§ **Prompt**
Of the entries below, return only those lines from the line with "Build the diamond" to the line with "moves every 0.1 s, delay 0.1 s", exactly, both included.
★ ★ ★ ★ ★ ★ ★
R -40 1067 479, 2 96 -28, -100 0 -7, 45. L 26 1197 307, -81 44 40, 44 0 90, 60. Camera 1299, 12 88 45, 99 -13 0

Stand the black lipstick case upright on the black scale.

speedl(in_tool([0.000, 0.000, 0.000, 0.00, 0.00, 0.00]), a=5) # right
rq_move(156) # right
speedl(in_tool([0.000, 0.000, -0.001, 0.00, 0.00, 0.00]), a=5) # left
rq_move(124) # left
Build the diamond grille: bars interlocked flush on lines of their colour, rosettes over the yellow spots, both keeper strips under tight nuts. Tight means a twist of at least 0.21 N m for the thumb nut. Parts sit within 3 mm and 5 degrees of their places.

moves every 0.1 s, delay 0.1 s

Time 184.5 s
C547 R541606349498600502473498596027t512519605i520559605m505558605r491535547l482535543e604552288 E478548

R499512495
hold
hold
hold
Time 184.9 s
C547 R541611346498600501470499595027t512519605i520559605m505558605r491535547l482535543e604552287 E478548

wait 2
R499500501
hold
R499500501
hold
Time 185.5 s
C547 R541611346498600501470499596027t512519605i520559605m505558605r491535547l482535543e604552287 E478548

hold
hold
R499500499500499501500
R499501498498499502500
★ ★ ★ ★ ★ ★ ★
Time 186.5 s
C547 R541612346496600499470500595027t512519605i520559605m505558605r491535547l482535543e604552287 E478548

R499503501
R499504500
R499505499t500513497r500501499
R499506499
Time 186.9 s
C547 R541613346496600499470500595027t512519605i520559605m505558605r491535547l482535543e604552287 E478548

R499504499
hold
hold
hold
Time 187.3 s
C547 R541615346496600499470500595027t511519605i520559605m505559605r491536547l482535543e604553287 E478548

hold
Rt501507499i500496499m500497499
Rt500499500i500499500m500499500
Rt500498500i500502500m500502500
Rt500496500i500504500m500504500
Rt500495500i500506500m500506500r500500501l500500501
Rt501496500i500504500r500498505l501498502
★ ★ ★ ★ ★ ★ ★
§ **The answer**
Build the diamond grille: bars interlocked flush on lines of their colour, rosettes over the yellow spots, both keeper strips under tight nuts. Tight means a twist of at least 0.21 N m for the thumb nut. Parts sit within 3 mm and 5 degrees of their places.

moves every 0.1 s, delay 0.1 s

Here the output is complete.